Nel bilancio non c’è molto, insomma, del tipo di interventi in grado di far aumentare il potenziale di crescita della nostra economia. Per investimenti pubblici e sostegno degli investimenti privati (le voci con il moltiplicatore più alto) dovremo attendere il Recovery plan.

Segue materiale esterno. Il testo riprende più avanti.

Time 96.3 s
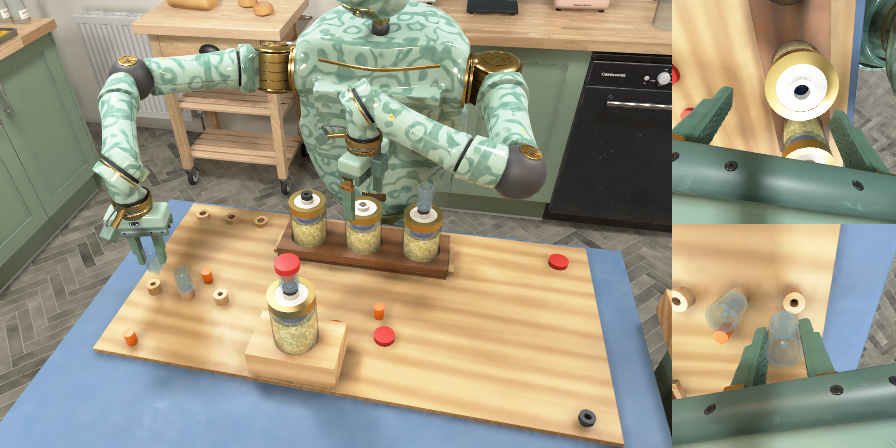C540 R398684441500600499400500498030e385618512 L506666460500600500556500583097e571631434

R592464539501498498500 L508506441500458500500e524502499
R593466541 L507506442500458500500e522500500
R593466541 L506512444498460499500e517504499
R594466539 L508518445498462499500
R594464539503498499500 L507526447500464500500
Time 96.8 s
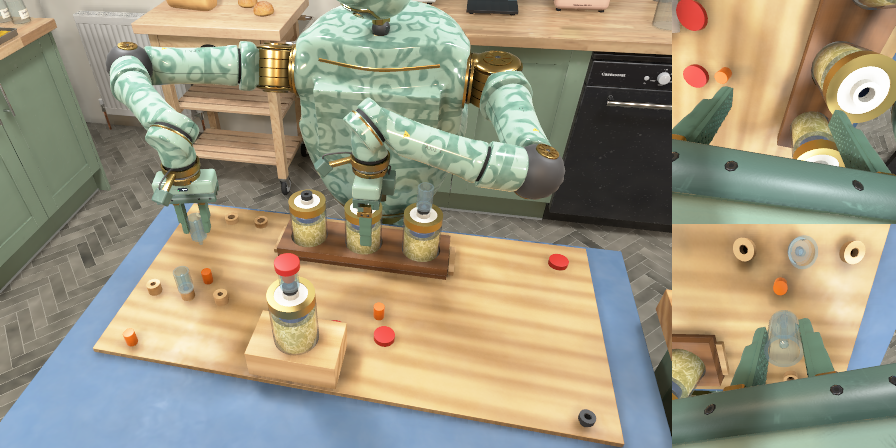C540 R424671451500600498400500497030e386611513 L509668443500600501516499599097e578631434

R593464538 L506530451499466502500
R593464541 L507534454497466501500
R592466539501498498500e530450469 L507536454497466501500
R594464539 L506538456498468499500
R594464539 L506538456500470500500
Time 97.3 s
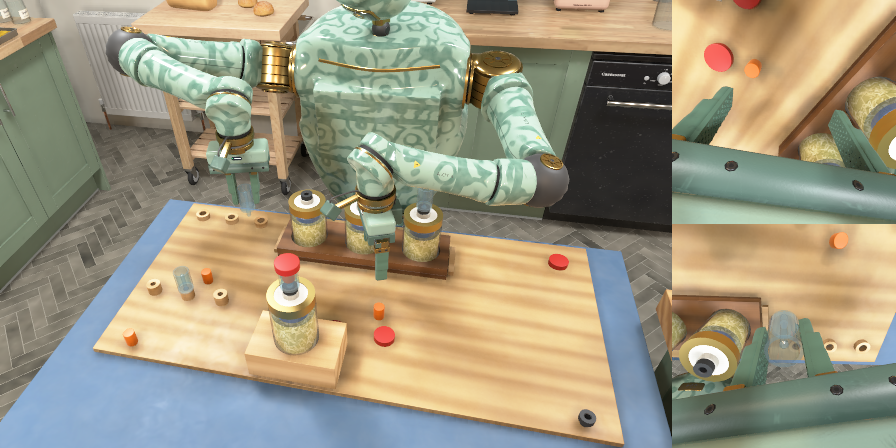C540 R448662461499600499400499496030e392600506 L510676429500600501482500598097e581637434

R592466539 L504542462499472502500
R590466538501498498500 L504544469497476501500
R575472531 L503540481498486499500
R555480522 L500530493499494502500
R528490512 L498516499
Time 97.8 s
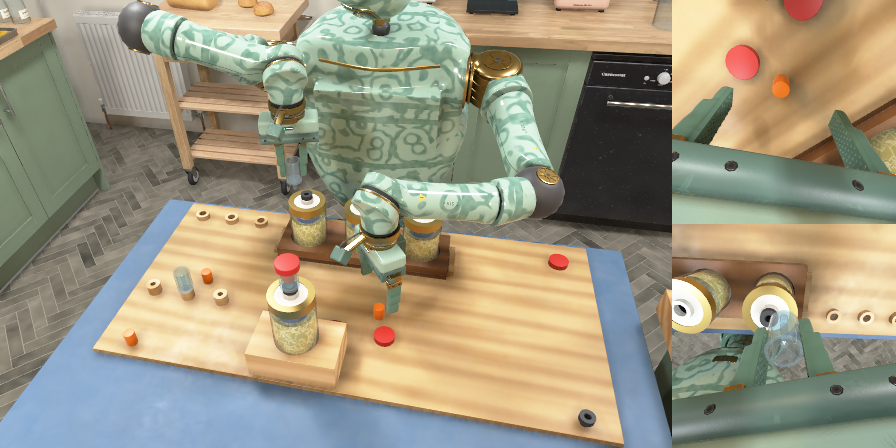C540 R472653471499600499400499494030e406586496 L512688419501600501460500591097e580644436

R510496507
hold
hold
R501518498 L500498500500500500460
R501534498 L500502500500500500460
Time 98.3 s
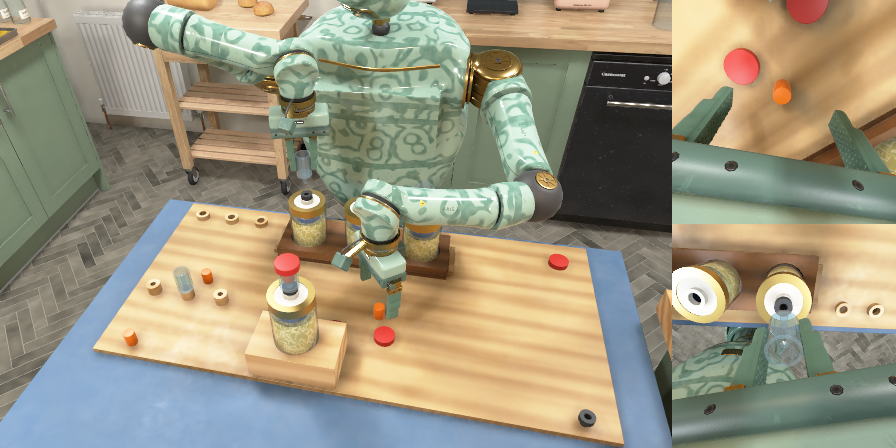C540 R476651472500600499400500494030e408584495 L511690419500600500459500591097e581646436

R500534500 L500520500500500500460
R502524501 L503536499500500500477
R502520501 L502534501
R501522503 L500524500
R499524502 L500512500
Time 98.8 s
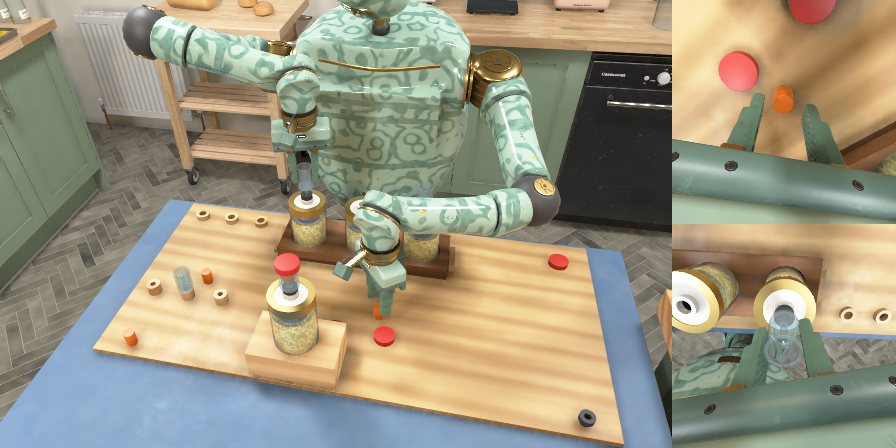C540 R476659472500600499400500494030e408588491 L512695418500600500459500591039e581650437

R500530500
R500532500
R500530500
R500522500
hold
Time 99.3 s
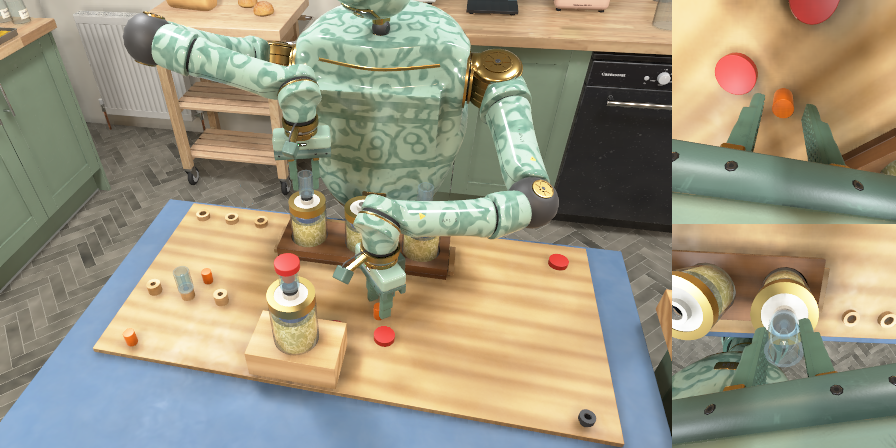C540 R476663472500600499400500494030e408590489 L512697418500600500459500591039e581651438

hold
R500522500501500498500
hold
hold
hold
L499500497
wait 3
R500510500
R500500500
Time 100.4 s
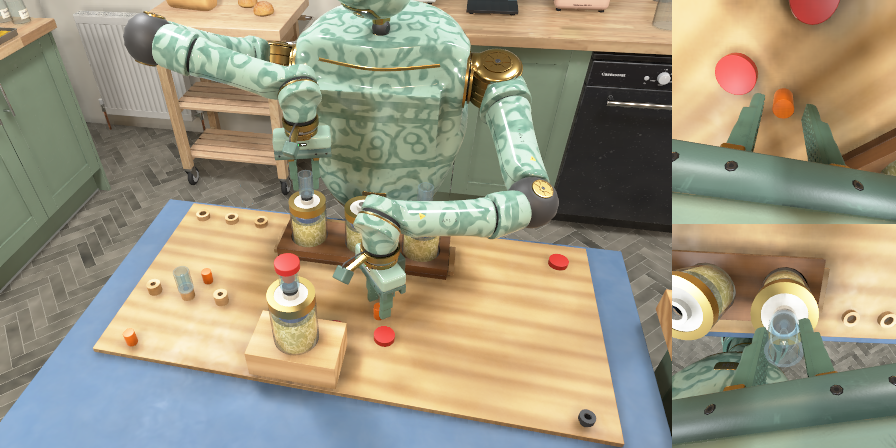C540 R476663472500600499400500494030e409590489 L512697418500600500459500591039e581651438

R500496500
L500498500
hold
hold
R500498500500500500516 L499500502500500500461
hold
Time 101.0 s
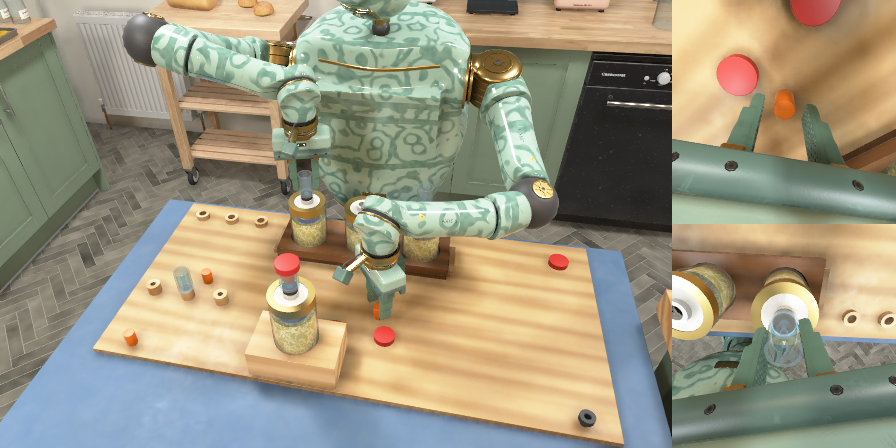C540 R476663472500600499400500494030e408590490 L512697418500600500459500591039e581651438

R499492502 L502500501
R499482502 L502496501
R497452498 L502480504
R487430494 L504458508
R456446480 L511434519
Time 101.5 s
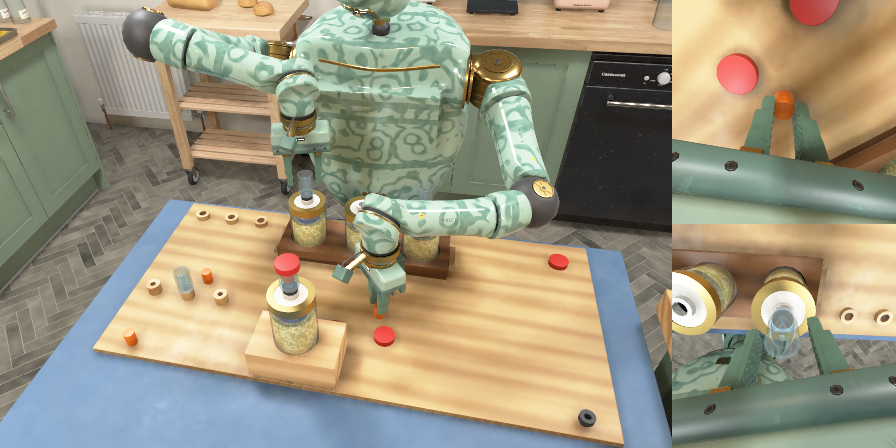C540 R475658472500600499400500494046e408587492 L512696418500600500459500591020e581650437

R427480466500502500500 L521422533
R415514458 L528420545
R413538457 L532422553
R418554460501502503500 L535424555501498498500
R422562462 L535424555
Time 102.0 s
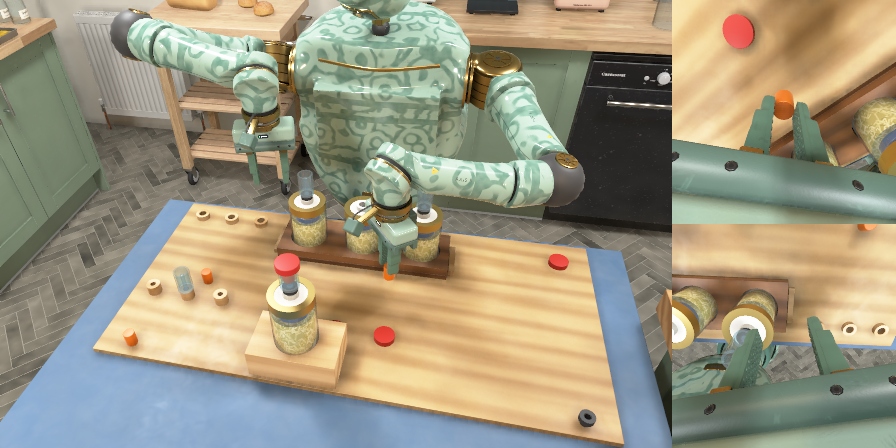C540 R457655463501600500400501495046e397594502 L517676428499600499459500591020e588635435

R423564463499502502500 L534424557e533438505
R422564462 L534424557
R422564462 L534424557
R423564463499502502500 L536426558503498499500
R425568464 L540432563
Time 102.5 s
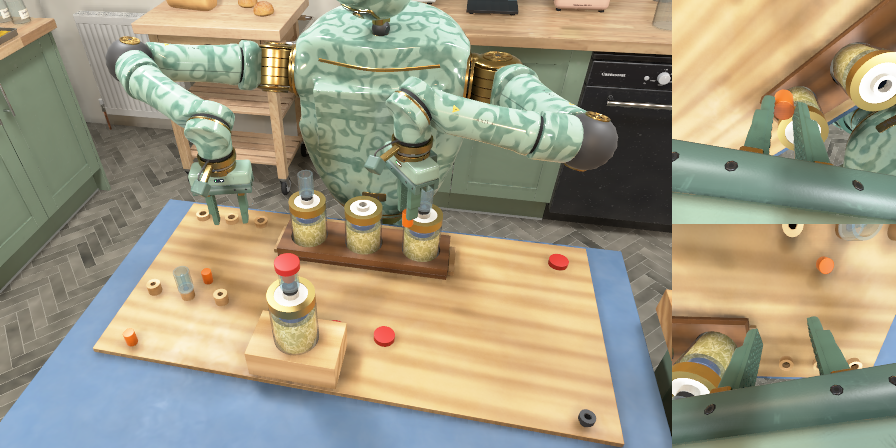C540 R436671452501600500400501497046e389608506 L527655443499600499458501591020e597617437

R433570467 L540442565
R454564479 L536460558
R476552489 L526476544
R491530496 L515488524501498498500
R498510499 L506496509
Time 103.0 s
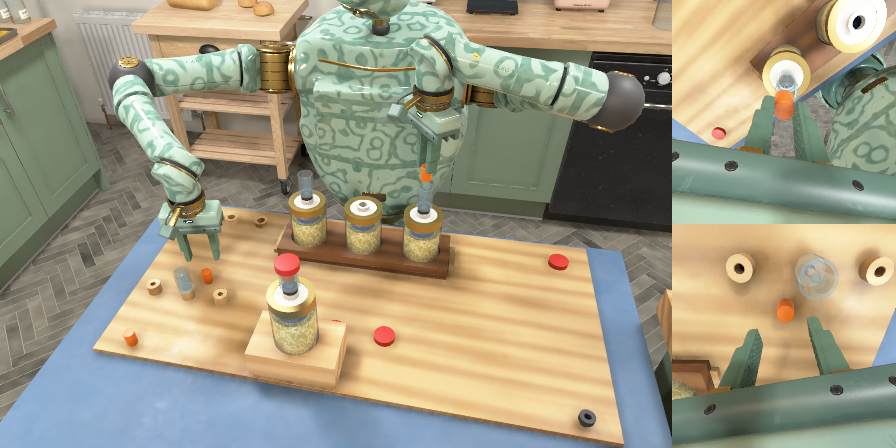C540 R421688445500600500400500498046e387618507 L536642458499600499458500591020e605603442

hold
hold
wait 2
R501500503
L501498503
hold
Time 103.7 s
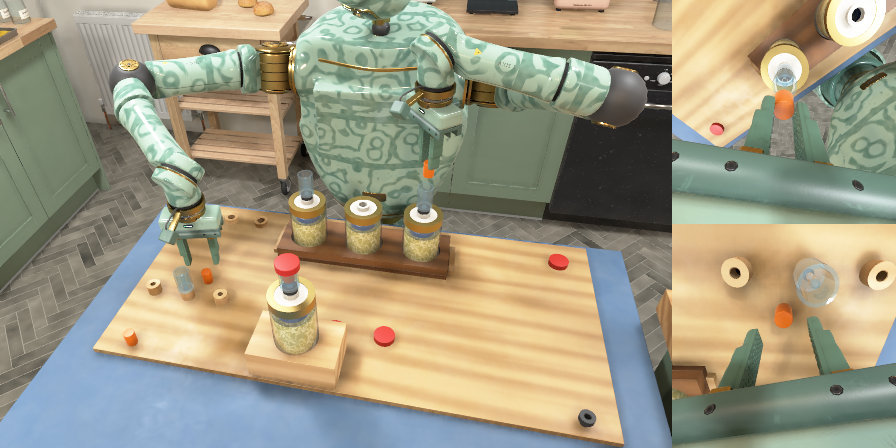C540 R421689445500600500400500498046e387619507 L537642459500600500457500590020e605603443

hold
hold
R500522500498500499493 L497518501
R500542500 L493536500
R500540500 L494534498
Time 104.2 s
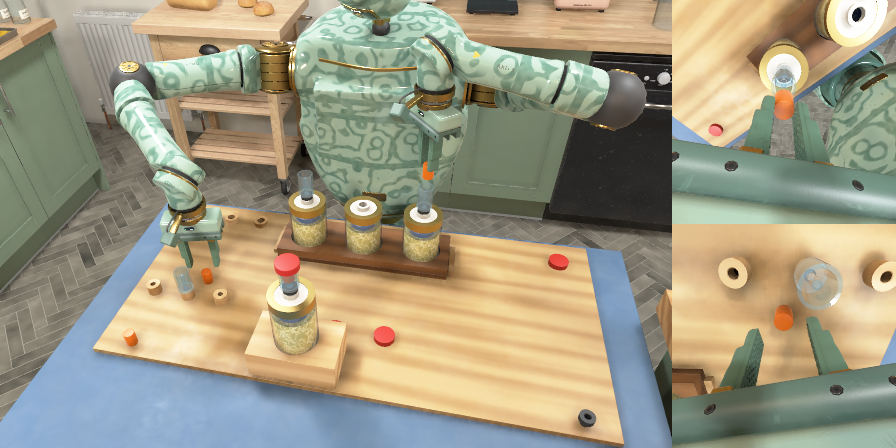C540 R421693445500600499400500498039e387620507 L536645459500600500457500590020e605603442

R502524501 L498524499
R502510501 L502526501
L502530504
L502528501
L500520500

L’attesa infinita del Recovery

Per ora la legge di bilancio istituisce un fondo che sarà alimentato dai contributi europei e dà indicazioni molto parziali, “per memoria” come si legge nel prospetto riepilogativo, delle sue destinazioni: nel 2023 circa 7 miliardi in crediti di imposta per investimenti e ricerca. Una legge di bilancio coordinata con gli obiettivi del Recovery plan sarebbe stata una scelta migliore.

Solo per fare un esempio, per il 2023 è stanziato circa un miliardo per i contratti del pubblico impiego e per nuove assunzioni. Sarebbe bene indirizzare risorse per migliorare la capacità tecnica della nostra amministrazione nella progettazione degli investimenti pubblici, uno dei fattori che spiegano la nostra difficoltà strutturale a spendere le risorse stanziate. Assumere ingegneri richiederebbe retribuzioni attraenti e quindi una revisione del sistema delle carriere nel pubblico impiego. Di nuovo, attendiamo fiduciosi il Recovery plan.

Da esso dipenderà il futuro della nostra economia e, quindi, la tenuta dei conti pubblici. Un insuccesso significherà ritrovarci tra qualche anno con un’economia tornata a crescere al ritmo dell’ultimo decennio (meno dell’1 per cento l’anno) e un debito pubblico molto maggiore di quello previsto oggi anche grazie alla retroazione fiscale. Come reagiranno mercati e Unione europea?

Il costo differito dei regali 

Si discute molto del Mes e del rischio delle sue condizionalità per la nostra sovranità fiscale futura. É singolare che nessuno si preoccupi delle implicazioni politiche (forse più importanti di quelle giuridiche) dei trasferimenti a fondo perduto del Recovery fund.

Nelle discussioni con i partner europei che ci sollecitavano a rientrare dal nostro debito pubblico e nelle polemiche frugali vs. cicale, un argomento forte è sempre stato che il nostro debito non è costato un centesimo ai contribuenti dei paesi frugali o della Germania (semmai il contrario, pensando al sostegno alla Grecia e ai suoi creditori tedeschi e francesi).

Nel 2023 questo argomento non potrà più essere usato per convincere governi e opinioni pubbliche di quei paesi. Hic Rhodus, hic salta.